The analysis of embodiment 2 effective component of artemisia leaves
HPLC-ELSD coupling to the effective component of artemisia leaves of embodiment 1 is analyzed
Chromatographic conditionChromatographic column Agilent Zorbax SB-C18 post (4.6mm * 150mm, 5 μ m); Adopt gradient elution, mobile phase A is 0.2% glacial acetic acid aqueous solution mutually, and Mobile phase B is mutually for containing the acetonitrile solution of 0.2% Glacial acetic acid min. 99.5; The gradient elution program is following: in the time of 0 minute, mobile phase A is that 90% 0.2% glacial acetic acid aqueous solution, Mobile phase B are the acetonitrile solution of 10% 0.2% Glacial acetic acid min. 99.5; In the time of 10 minutes, mobile phase A is that 50% 0.2% glacial acetic acid aqueous solution, Mobile phase B are the acetonitrile solution of 50% 0.2% Glacial acetic acid min. 99.5; In the time of 30 minutes, mobile phase A is that 5% 0.2% glacial acetic acid aqueous solution, Mobile phase B are the acetonitrile solution of 95% 0.2% Glacial acetic acid min. 99.5; In the time of 35 minutes, mobile phase A is that 5% 0.2% glacial acetic acid aqueous solution, Mobile phase B are the acetonitrile of 95% 0.2% Glacial acetic acid min. 99.5.Solution flow rate 0.5mLmin
-1It is long to detect the wavelength all-wave; 30 ℃ of column temperatures; ELSD condition: 105 ℃ of drift tube temperatures; Nitrogen flow rate 2.0L/min
The preparation of need testing solutionTake by weighing active principle of the present invention, in volumetric flask, be diluted to scale, shake up, promptly get with dissolve with methanol solution.
Measuring methodThe accurate need testing solution of drawing injects liquid chromatograph, measures.
Embodiment 3 effective component of artemisia leaves preparations
Get the effective component of artemisia leaves 1,2,3,4,5,6 or 7 of embodiment 1,0.5g and 10.5g polyoxyethylene glycol-6000 mix, and heating and melting moves in the dripping pill drip irrigation behind the change material, and medicine liquid droplet is to 6-8 ℃ of whiteruss, and oil removing makes 400 of dripping pills.

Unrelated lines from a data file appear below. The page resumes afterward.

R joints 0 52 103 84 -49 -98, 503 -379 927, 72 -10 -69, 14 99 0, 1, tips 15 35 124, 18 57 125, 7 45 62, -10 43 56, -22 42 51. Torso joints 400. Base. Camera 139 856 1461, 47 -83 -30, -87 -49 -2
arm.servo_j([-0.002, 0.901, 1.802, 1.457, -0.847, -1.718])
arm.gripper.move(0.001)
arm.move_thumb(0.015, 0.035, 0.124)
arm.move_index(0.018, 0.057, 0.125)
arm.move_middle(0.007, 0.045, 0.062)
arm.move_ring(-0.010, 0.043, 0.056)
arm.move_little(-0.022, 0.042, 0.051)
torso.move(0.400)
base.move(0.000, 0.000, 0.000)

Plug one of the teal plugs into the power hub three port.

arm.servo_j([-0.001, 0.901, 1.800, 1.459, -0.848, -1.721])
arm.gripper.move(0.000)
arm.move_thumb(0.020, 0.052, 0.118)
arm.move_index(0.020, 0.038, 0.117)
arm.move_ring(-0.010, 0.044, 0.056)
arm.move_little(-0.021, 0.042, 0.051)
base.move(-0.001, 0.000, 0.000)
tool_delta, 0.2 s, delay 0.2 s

Embodiment 4 effective component of artemisia leaves preparations
Get the effective component of artemisia leaves 1,2,3,4,5,6 or 7 of embodiment 1,0.5g, glucose 4.5g, Sulfothiorine 0.9g and zero(ppm) water 1ml, after said components mixes, lyophilize, 500 of packing promptly get.

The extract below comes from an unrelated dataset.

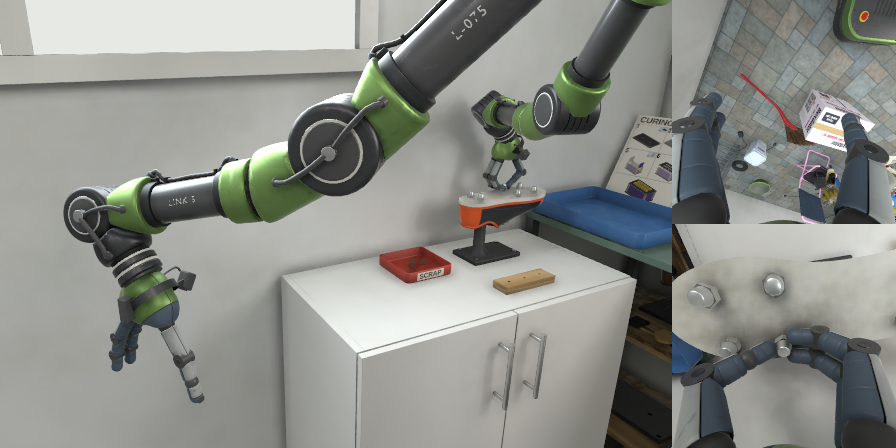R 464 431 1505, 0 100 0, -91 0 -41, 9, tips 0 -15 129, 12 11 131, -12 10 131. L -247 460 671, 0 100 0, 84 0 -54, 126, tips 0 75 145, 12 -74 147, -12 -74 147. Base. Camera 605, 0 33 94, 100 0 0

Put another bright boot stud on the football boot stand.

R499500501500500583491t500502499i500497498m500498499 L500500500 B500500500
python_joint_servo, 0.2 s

Embodiment 5 effective component of artemisia leaves preparations
Get Lignum Dalbergiae Odoriferae oil 1.5g, join in the saturated hydroxypropyl of 13ml, stirring and dissolving filters, the filter leaf cryodrying, Lignum Dalbergiae Odoriferae oil and the inclusion compound powder of hydroxypropyl.Except that above-mentioned Lignum Dalbergiae Odoriferae oil closes the inclusion compound powder of hydroxypropyl, get the effective component of artemisia leaves 1,2,3,4,5,6 or 7 of embodiment 1 again, 0.5g, N.F,USP MANNITOL 5.5g, Calcium Disodium Edetate 0.9g and zero(ppm) water 2ml; Behind the said components mixing; Lyophilize, 300 of packing promptly get.